Advanced Systemic Mastocytosis Treatment: A Complete Guide

How to Live Well With Advanced Systemic Mastocytosis

Explore how to manage life with advanced systemic mastocytosis.
How to Live Well With Advanced Systemic Mastocytosis

Advanced systemic mastocytosis (advSM) is a rare and serious form of systemic mastocytosis, a blood disorder that involves the overproduction of mast cells. Mast cells are a type of white blood cell normally involved in allergic reactions and immune defense that release histamine and other chemicals to help fight infections and respond to allergens.

In a person with systemic mastocytosis, these cells grow uncontrollably and accumulate in various tissues, including the skin, liver, spleen, bone marrow, and gastrointestinal tract.

Systemic mastocytosis is often caused by changes (mutations) in a gene called KIT, which is responsible for regulating the growth and function of mast cells. This flaw in the KIT gene is usually not inherited.

Most people with systemic mastocytosis have a milder form of the disease, which can be managed with medications and lifestyle changes. But advanced systemic mastocytosis requires more intensive interventions, has a much poorer prognosis, and can cause severe organ damage or an aggressive form of leukemia.

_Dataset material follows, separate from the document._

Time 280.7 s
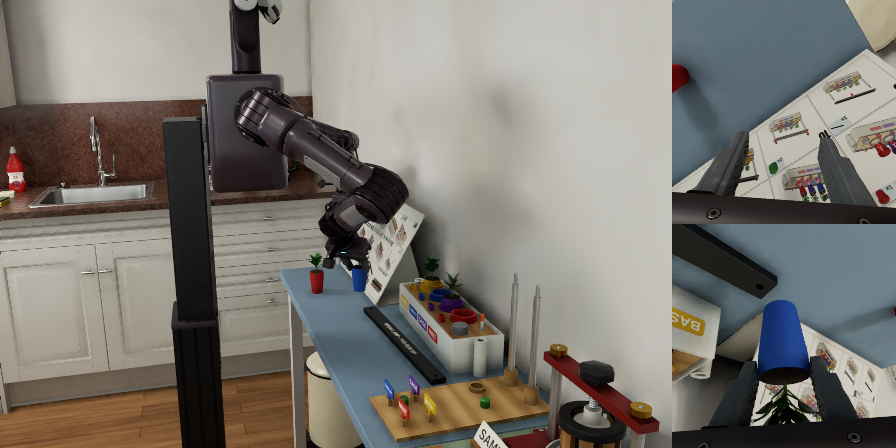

If you or someone you know is living with this condition, it is essential to work with your healthcare team to find the best treatment approach.

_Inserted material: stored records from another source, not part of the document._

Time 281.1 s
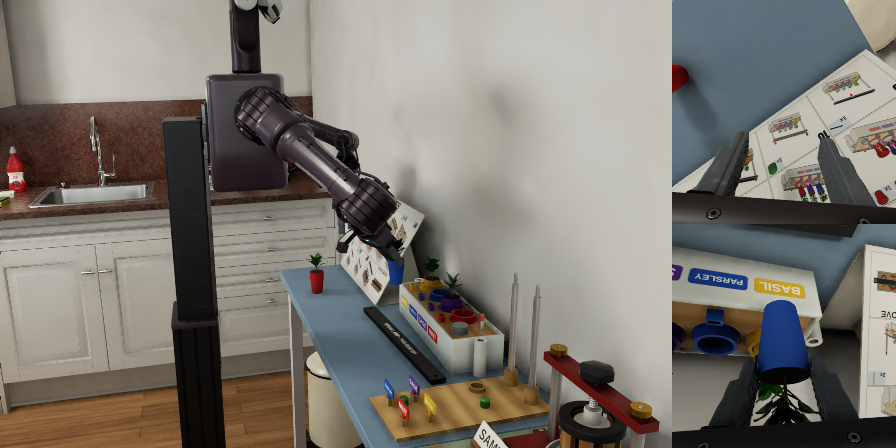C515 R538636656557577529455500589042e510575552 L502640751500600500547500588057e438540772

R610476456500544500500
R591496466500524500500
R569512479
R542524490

Tyrosine Kinase Inhibitors and chemotherapy
Newer therapies for advanced systemic mastocytosis reduce the number of mast cells and potentially restore compromised organ function.Adobe Stock (2)

Types of Advanced Systemic Mastocytosis

There are three types of advanced systemic mastocytosis.

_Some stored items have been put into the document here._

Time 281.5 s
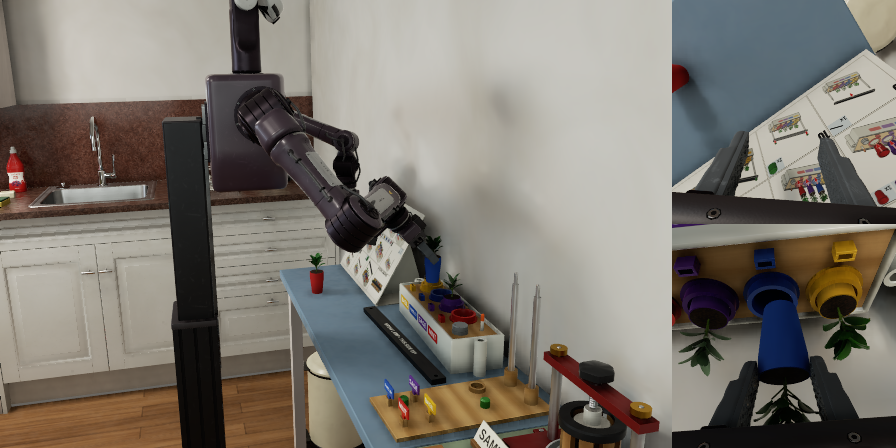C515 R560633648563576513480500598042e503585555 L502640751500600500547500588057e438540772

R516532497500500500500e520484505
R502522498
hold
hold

SM With Associated Hematologic Neoplasm (SM-AHN)

SM-AHN refers to systemic mastocytosis that occurs alongside another hematologic (blood-related) disorder, such as myelodysplastic syndrome, myeloproliferative neoplasm, or acute myeloid leukemia. In this form, patients have both the characteristic mast cell proliferation of systemic mastocytosis and a secondary blood disorder.

Aggressive Systemic Mastocytosis (ASM)

Aggressive systemic mastocytosis is a more severe form of systemic mastocytosis in which mast cells infiltrate organs such as the liver, spleen, bone marrow, lymph nodes, and intestines. This variant of ASM can cause significant organ dysfunction and failure, and patients often experience more rapid disease progression. In some cases, aggressive systemic mastocytosis can develop into mast cell leukemia, a very aggressive form of systemic mastocytosis.

Mast Cell Leukemia (MCL)

Mast cell leukemia is one of the rarest and most aggressive forms of systemic mastocytosis. In MCL, a significant number of immature mast cells are found in the bone marrow and circulating blood. It may happen in people with aggressive systemic mastocytosis who have a buildup of mast cells.

Treatment Goals

The goal of treatment in people with advanced systemic mastocytosis is to control symptoms, mitigate organ damage, improve quality of life, and extend a person’s life.

“Higher-intensity therapies are needed, because we’re not only trying to manage symptoms, we’re actually trying to use therapies that kill off the mast cells and potentially restore organ function,” says Jason Gotlib, MD, a professor of hematology at Stanford University School of Medicine and a hematologist at Stanford Health Care, both in Stanford, California.

The only cure for advanced systemic mastocytosis is hematopoietic stem cell transplantation, sometimes referred to as a bone marrow transplant.

 It’s recommended that people diagnosed with advanced systemic mastocytosis be evaluated early to find out if they are eligible for transplantation.

Before starting or changing any treatment plan, it is crucial to consult with your healthcare provider. Advanced systemic mastocytosis is a complex condition, and treatment approaches vary depending on the subtype and the severity of the disease.

Medications

Treatment for advanced systemic mastocytosis depends on the subtype as well as the specific symptoms and disease progression of each person.

Tyrosine Kinase Inhibitors (TKIs)

In advanced forms of systemic mastocytosis, such as aggressive systemic mastocytosis (ASM) and mast cell leukemia (MCL), drugs known as tyrosine kinase inhibitors (TKIs) may be prescribed.

These drugs work by inhibiting the tyrosine kinase activity of the KIT protein.

  • Avapritinib (Ayvakit) is the primary TKI used, because it specifically targets the KIT D816V mutation, which is found in most people with advanced systemic mastocytosis.

  • Midostaurin (Rydapt), a less specific multikinase TKI, has been shown to improve survival and reduce symptoms in patients with aggressive systemic mastocytosis.

  • Imatinib mesylate (Gleevec) may be helpful for types of systemic mastocytosis with certain non-D816V KIT mutations.

Immunomodulators

Interferon α is a type of immunomodulator and a type of cytokine protein. It increases the function of the body’s immune system, and although it’s rarely used in advanced systemic mastocytosis, it may reduce symptoms related to mast cell activation and improve some symptoms related to mast cell overaccumulation, especially in people who aren’t candidates for other therapies.

Chemotherapy

In people with aggressive systemic mastocytosis or mast cell leukemia, chemotherapy may be necessary. This type of treatment can work through various mechanisms of action, such as damaging the DNA (deoxyribonucleic acid) or RNA (ribonucleic acid) in cancer cells and interfering with their ability to grow or multiply.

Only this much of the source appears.